We’re lucky fire rhymes with liar liar; who knows what might have happened to our pants.
She : Drink responsibly..!
Me : Responsibilities are the reason why I drink.
I just closed a browser tab by accident and yelled noooooo as one of my free articles for the month disappeared into the abyss forever.
(Recently turned) 14: Can I borrow the car?
Me: What? No!
14: Just practicing.
FRIEND: Thanks for letting me stay here while I’m in town
ME: No problem
FRIEND: Do u have a Waffle House nearby?
ME: No they’re all wood
Cop: Know why I pulled you over?
I’m in a High Occupancy lane
Cop: Yes…wait IS THAT A JOINT?
Yeah I’m HIGH lol
Cop: My bad, free to go
6: Mommy where are you putting your cameltoe this year?
Me:
6: I like it
Me: It’s mistletoe son
My youngest just learned that he and his older brother have the same last name.

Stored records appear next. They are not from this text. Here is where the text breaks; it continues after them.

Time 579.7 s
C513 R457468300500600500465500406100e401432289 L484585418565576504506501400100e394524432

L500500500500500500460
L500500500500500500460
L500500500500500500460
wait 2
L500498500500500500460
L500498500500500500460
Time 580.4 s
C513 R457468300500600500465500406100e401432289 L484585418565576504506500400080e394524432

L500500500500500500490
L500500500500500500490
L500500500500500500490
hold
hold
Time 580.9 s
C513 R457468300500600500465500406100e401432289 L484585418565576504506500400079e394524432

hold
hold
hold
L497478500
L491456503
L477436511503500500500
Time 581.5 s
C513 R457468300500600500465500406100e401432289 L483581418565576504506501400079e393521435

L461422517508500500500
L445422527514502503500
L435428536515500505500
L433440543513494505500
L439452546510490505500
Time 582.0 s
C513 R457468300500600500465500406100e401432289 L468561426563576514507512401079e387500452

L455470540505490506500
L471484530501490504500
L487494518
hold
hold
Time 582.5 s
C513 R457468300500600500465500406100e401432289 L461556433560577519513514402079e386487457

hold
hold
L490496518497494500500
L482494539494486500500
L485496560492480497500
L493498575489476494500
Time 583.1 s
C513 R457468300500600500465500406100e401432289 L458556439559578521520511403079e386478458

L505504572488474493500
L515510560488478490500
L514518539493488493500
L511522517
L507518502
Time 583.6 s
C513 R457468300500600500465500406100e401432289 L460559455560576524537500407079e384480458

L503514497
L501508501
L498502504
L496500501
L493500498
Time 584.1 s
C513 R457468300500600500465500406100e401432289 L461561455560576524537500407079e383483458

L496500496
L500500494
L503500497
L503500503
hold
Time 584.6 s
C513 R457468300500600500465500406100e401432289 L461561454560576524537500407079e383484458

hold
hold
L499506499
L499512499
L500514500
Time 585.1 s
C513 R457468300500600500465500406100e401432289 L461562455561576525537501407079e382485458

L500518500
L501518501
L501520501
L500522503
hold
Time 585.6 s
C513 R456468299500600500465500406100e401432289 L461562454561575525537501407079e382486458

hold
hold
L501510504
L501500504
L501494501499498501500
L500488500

He said, “You mean you never told me this?!” 😆
Providing directions like “when the wind blows northeasterly, you’ll come to a rickety old white mansion with an old crone in a rocking chair on the porch—turn to the exact angle her nose points, then continue until a frog hits you in the face. I’ll be the one throwing the frog.”
Okay, OKAY, I’ll take “I did it all for the nookie” off my résumé.
Why do people leave mattresses on the side of the road? Do they really think someone will take it? Do you think I should wash it first?
[ground control to major tom] so like, what time is it in space right now?
Husband seen complaining about a plate that hadn’t been cleaned properly which he’d personally cleaned.
Never underestimate what a woman will do for love.
Every morning when I get home. I thank my cats for allowing me to live in their house.
Our kids are making us a special anniversary dinner and I’ve never not worked so hard in my life
see you in hell you stupid fruit
[moses parts sea]
Slaves: wow! Why we running away if u can do shit like that? Lets go back & claim the pyramids
Moses: thats my only trick
I forgot the word for decaf so called it a despresso
I called someone persnickety today. He looked so taken aback. Some people can’t handle that kind of hip vibe & powerful sensuality I guess.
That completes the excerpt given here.